In recent years, there has been growing interest in the close formation of unmanned aerial vehicles (UAVs) within the UAV formation community [1,2,3,4,5]. Its potential benefits include improving coordination, reducing radar cross-sections, enhancing obstacle avoidance, and saving energy. In close-formation flight, the trailing UAV can utilize the upwash of the wake vortex induced by the leading UAV to increase lift and reduce drag [6]. As a result, the trailing UAV can save energy, which has been demonstrated through theoretical analysis [7], observed in wind-tunnel experiments [8], and confirmed by flight tests [9]. These works also indicate that a robust formation flight-control system with high accuracy and excellent performance is crucial to both the implementation of UAV close-formation flight and maximization of the benefits of the formation aerodynamics. This is because the flight stability of the trailing UAV significantly deteriorates after being disturbed by the wake vortex effect, which can lead to flight safety issues. Furthermore, the region within $10\%$ of the wing span of the optimal relative position is defined as the position range of the trailing UAV allowed by close-formation flight. Once the trailing UAV is unable to remain in the region and hold its position, more than $30\%$ of the benefits of the formation aerodynamics will be lost [6]. It should be noted that the optimal relative position is also called the sweet spot of the trailing UAV in close-formation flight.
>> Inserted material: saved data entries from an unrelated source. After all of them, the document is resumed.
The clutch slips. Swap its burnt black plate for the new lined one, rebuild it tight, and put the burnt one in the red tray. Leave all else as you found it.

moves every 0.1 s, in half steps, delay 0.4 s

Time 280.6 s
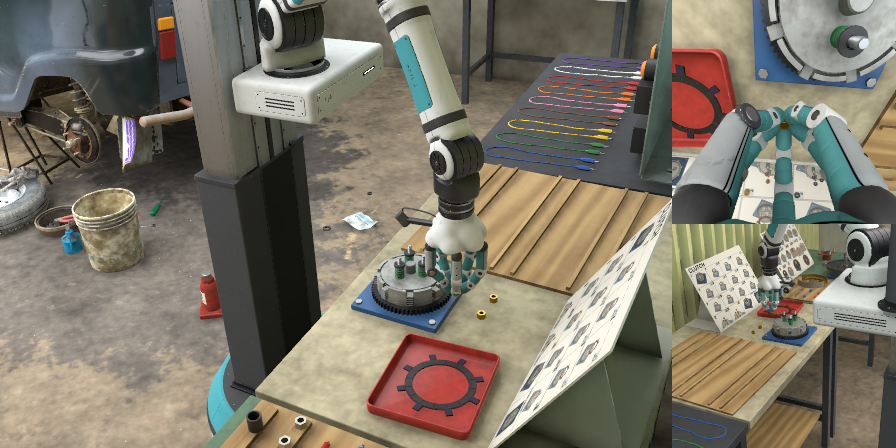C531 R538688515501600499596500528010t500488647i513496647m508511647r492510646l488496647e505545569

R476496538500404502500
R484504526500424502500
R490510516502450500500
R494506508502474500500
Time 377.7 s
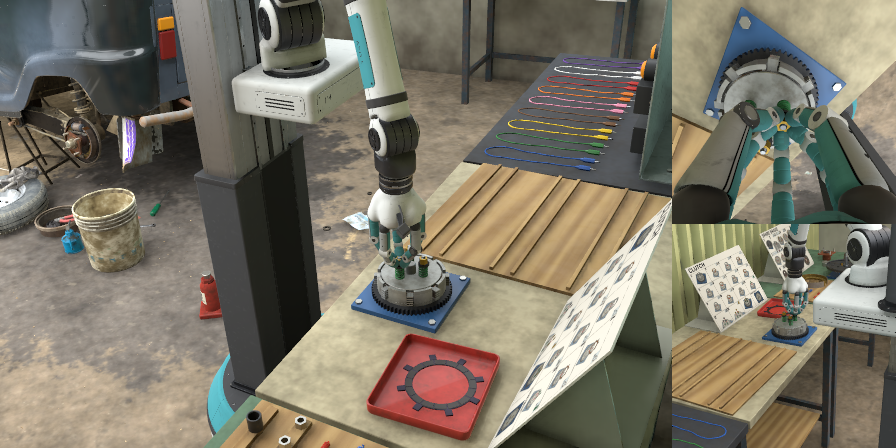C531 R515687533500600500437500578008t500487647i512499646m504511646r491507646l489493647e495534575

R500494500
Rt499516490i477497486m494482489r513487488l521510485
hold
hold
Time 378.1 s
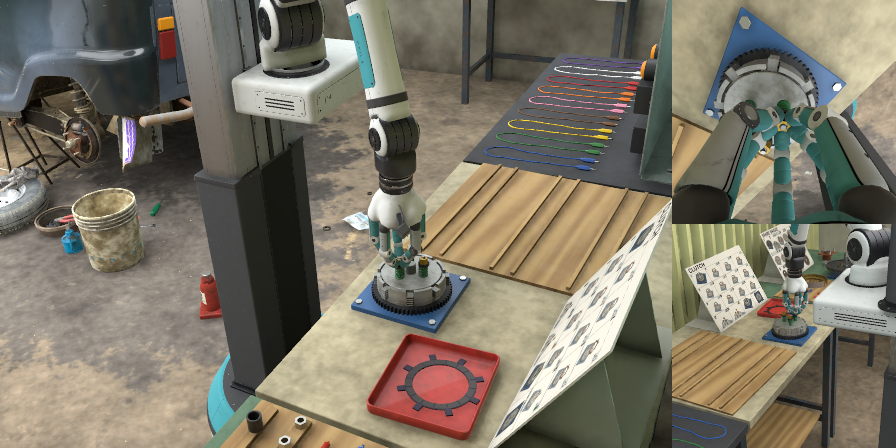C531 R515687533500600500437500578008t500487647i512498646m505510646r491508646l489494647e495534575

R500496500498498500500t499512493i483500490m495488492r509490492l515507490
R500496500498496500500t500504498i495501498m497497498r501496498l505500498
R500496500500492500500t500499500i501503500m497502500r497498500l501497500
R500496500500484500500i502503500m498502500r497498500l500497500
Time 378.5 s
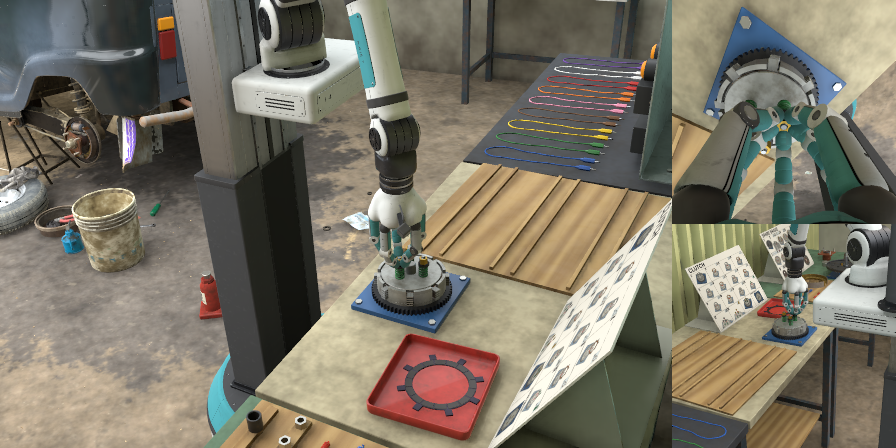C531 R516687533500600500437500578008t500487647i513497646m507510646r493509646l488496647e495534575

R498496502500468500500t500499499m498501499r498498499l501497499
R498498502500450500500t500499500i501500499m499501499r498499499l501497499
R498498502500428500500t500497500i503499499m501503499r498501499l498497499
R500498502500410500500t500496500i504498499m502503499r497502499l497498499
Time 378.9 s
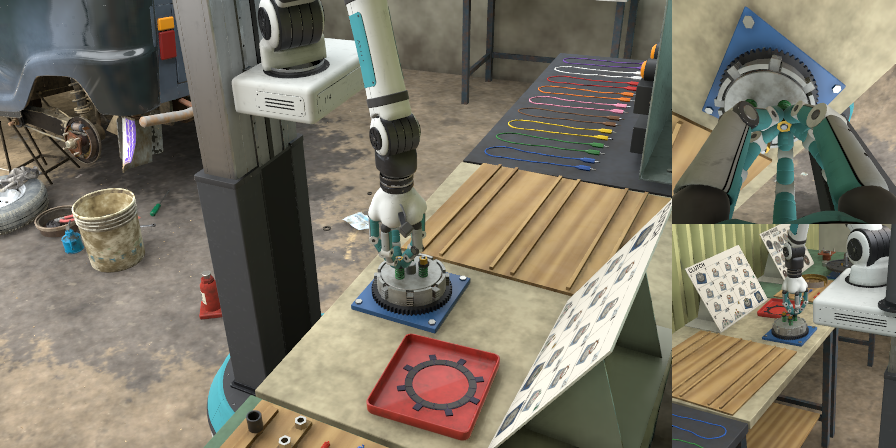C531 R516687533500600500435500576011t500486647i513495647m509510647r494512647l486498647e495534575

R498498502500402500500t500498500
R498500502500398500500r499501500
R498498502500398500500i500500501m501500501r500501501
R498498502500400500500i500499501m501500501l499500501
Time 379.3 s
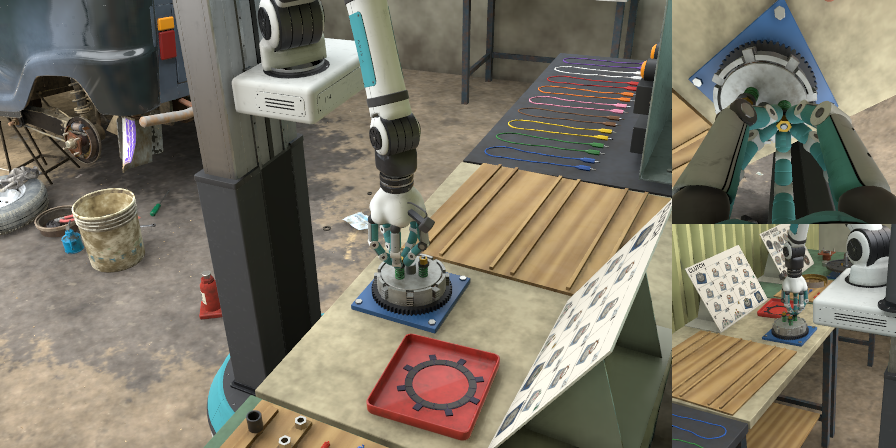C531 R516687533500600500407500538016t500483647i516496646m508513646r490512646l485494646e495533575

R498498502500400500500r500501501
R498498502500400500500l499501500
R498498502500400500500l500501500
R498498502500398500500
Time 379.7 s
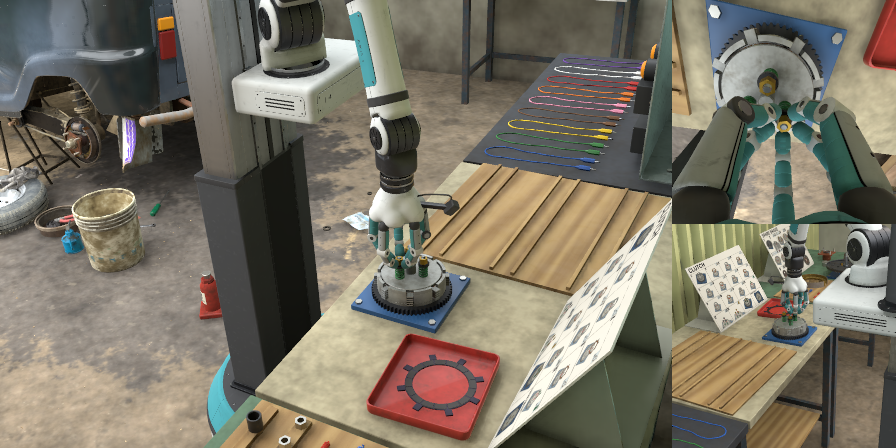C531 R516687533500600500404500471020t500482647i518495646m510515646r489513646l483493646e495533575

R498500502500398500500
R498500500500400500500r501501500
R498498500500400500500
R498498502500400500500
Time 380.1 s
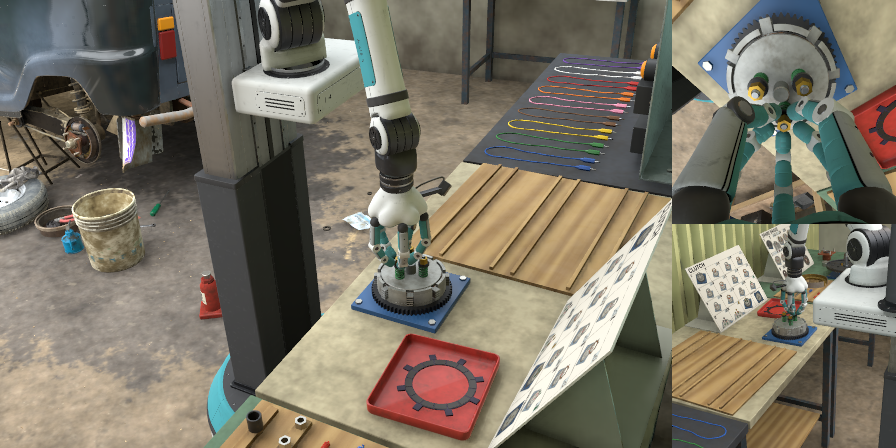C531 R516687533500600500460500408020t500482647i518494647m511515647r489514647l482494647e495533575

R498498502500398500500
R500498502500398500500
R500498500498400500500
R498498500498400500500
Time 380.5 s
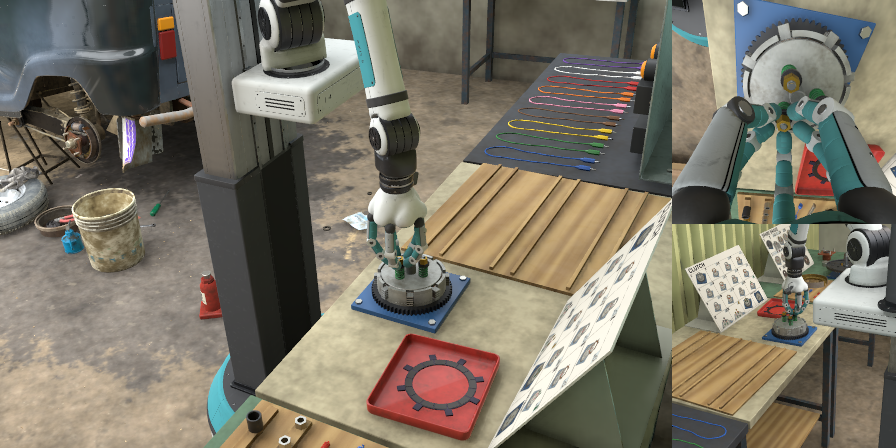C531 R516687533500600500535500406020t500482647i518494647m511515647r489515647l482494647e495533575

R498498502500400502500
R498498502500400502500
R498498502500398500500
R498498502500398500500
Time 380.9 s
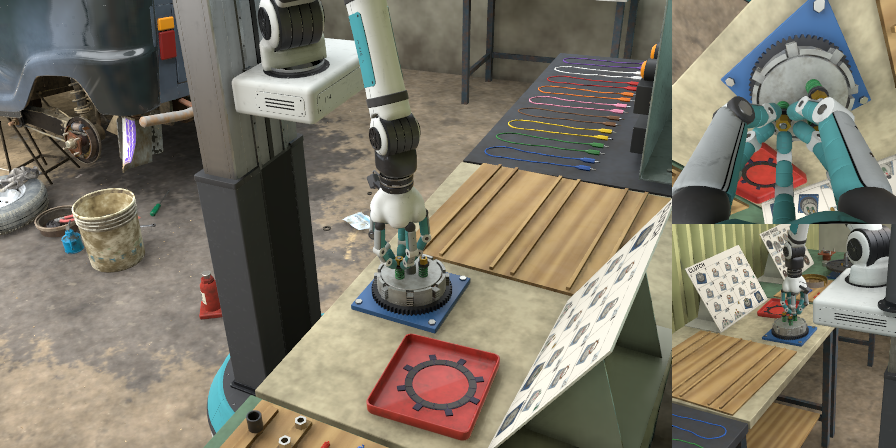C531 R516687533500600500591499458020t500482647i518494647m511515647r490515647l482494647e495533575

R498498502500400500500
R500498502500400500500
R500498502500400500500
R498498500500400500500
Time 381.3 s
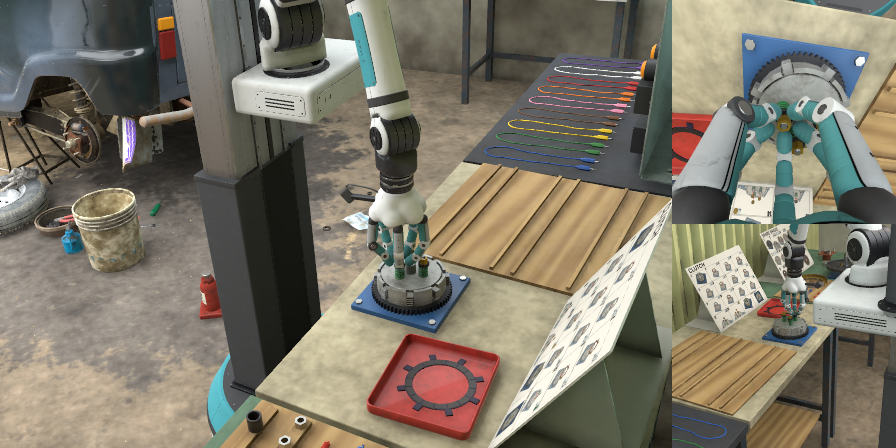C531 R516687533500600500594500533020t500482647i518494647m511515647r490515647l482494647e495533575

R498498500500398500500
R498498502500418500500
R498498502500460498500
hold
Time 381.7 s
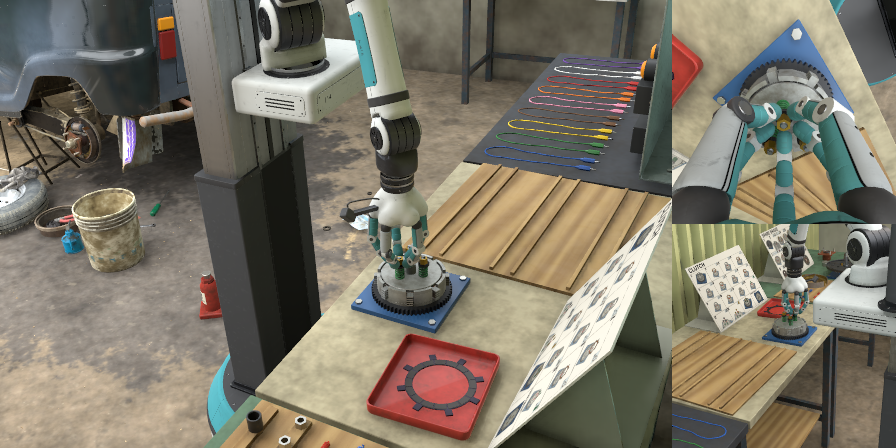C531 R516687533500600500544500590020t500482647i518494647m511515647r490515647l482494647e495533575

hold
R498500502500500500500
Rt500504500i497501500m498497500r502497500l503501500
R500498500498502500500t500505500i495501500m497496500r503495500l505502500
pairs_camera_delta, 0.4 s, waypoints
The design of robust close-formation control systems has been investigated using various methods, including adaptive control [10], backstepping control [11], sliding-mode control [12], robust control [13], etc. In adaptive control, the predictions for the wake vortex effect must be availabel to counteract it online. However, the adaptive law is only able to address the matched portion of the wake vortex effect. Backstepping control is generally employed to stabilize the nominal model of the trailing UAV since the method itself is not robust. To further realize the dynamic compensation for the wake vortex effect, backstepping control needs to be combined with a disturbance estimator, which will complicate the structure of the control system and increase the difficulty of tuning the control parameters. Compared with the above two nonlinear control methods, sliding-mode control and robust control are robust to the wake vortex effect. However, they require a priori knowledge of the gradients and boundaries of the wake vortex effect for proper control gains to guarantee stability. Furthermore, the robust close formation control systems developed using these two control methods cannot work in the optimal state most of the time since they are unable to dynamically compensate for the wake vortex effect. Therefore, these designs are relatively conservative for close formation flight.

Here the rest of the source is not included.